Tawarkan Perspektif Baru tentang Relasi Budaya dan Identitas di Bali, Alumni Prodi Arkeologi, Antropologi Budaya, dan Ilmu Sejarah FIB Unud Adakan Diskusi dan Bedah Buku
Komunitas Nuturang yang dibentuk oleh alumni Fakultas Ilmu Budaya Universitas Udayana, khususnya dari Program Studi Arkeologi, Antropologi, dan Ilmu Sejarah menggelar diskusi publik sekaligus bedah buku dengan tema “Budaya Bali, Siapa yang Berhak?” di Denpasar, 31 Mei 2025. Kegiatan ini merupakan bagian dari program “Melihat Bali dari Berbagai Sisi” yang bertempat di Dalam Rumah Community Hub, Denpasar. Komunitas Nuturang, sejak berdiri pada Februari 2024, berkomitmen untuk menghadirkan ruang diskusi dan dokumentasi terhadap cerita-cerita lokal yang kerap luput dari narasi arus utama, khususnya mengenai isu-isu kemanusiaan, kebudayaan, dan keberagaman di Bali. Melalui kegiatan ini, diharapkan dapat menumbuhkan kesadaran kolektif mengenai pentingnya mendokumentasikan dan merawat keragaman narasi budaya di Bali.
Dalam seri pertama program “Melihat Bali dari Berbagai Sisi”, Nuturang berkolaborasi dengan Gede Budarsa, seorang antropolog dan dosen Prodi Antropologi Budaya, Fakultas Ilmu Budaya, Universitas Udayana, yang baru saja menerbitkan buku berjudul “Air Wudhu di Tengah Samudra Tirtha: Kebudayaan Masyarakat Islam Pegayaman Bali”. Buku ini menjadi pintu masuk penting dalam memahami dinamika relasi antara komunitas Muslim Pegayaman dan budaya Bali secara lebih luas, terutama dalam konteks dominasi narasi budaya Hindu-Bali yang selama ini lebih banyak mendapatkan sorotan. Diskusi ini menghadirkan dua akademisi terkemuka, yaitu Prof. Dr. I Nyoman Yoga Segara, S.Ag., M.Hum. dan Dr. Purwadi, M.Hum. Kedua akademisi tersebut akan membedah isi buku sekaligus membahas tentang bagaimana konstruksi budaya Bali telah dipengaruhi oleh berbagai kekuatan sejarah, termasuk kolonialisme.

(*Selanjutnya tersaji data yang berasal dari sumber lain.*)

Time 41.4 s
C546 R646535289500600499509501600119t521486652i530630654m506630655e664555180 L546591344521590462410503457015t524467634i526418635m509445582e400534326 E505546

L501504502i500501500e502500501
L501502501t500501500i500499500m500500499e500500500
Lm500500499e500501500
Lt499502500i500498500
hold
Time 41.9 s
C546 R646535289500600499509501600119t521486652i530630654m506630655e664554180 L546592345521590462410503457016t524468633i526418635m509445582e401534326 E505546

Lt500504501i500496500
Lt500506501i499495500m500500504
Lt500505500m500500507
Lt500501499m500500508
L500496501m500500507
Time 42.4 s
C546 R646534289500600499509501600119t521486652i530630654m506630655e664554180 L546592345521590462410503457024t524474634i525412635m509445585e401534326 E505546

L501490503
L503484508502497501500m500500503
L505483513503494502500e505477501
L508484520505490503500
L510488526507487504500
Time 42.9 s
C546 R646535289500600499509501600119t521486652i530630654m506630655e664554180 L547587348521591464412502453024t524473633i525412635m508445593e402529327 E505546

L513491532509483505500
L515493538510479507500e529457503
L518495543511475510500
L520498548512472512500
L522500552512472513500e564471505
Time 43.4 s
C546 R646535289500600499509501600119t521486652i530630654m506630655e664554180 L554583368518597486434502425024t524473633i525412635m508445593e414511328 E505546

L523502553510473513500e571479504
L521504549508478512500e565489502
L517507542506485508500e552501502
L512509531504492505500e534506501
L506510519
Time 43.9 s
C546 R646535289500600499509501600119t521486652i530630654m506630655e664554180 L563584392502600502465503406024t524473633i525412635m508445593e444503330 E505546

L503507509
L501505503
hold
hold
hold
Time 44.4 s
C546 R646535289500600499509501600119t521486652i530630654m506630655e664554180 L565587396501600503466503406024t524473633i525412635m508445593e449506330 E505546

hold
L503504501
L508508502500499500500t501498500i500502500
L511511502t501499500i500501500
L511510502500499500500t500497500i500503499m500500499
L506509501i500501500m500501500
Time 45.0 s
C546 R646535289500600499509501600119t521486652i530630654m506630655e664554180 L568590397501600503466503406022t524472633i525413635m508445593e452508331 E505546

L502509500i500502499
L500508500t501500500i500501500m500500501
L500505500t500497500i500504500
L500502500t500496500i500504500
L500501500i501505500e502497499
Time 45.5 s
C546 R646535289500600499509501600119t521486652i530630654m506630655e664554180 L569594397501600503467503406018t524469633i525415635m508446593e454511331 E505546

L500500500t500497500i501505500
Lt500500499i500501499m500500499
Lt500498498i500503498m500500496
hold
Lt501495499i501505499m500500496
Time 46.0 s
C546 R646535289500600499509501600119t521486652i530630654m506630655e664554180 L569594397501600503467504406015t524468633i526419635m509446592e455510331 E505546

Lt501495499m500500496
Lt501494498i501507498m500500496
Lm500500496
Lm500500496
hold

Dalam pemaparannya, para pembicara menyoroti bagaimana citra Bali sebagai “Pulau Hindu” dibentuk secara sistematis oleh wacana kolonial yang menyasar eksotisme spiritual dan kultural Bali untuk kepentingan pariwisata dan geopolitik. Narasi dominan ini kemudian melahirkan batas-batas identitas budaya yang cukup eksklusif, di mana budaya Bali dianggap tidak terpisahkan dari simbolisme agama Hindu. Hal ini mendorong munculnya kampanye identitas seperti “Ajeg Bali”, yang pada satu sisi berfungsi sebagai respons atas guncangan globalisasi dan tragedi Bom Bali, tetapi pada sisi lain turut memperkuat sekat-sekat simbolik yang bisa berdampak pada marginalisasi kelompok non-Hindu. Dalam forum ini, para peserta diajak untuk memikirkan ulang siapa saja yang sebenarnya “berhak” atas budaya Bali.
Komunitas Muslim seperti di Pegayaman memperlihatkan bahwa tidak hanya dapat menyesuaikan diri dengan kultur lokal, tetapi juga turut memperkaya kebudayaan Bali dengan cara mereka sendiri—baik melalui tradisi sosial, bahasa, hingga praktik budaya yang khas. Pegayaman adalah contoh bagaimana masyarakat Islam Bali dapat menjalankan keislaman yang berakar kuat pada nilai-nilai lokal, tanpa kehilangan jati diri mereka sebagai bagian dari Bali. Dalam diskusinya, para peserta, yang terdiri atas mahasiswa, akademisi, komunitas budaya, dan masyarakat umum, banyak melontarkan pertanyaan mengenai batas-batas representasi budaya serta kemungkinan membangun relasi budaya yang lebih adil dan setara di tengah masyarakat multikultural. Ke depannya, kegiatan semacam ini diharapkan dapat memperluas ruang-ruang budaya, sehingga tidak hanya menjadi milik kelompok tertentu saja, melainkan menjadi rumah bersama bagi semua yang hidup dan tumbuh di Pulau Dewata.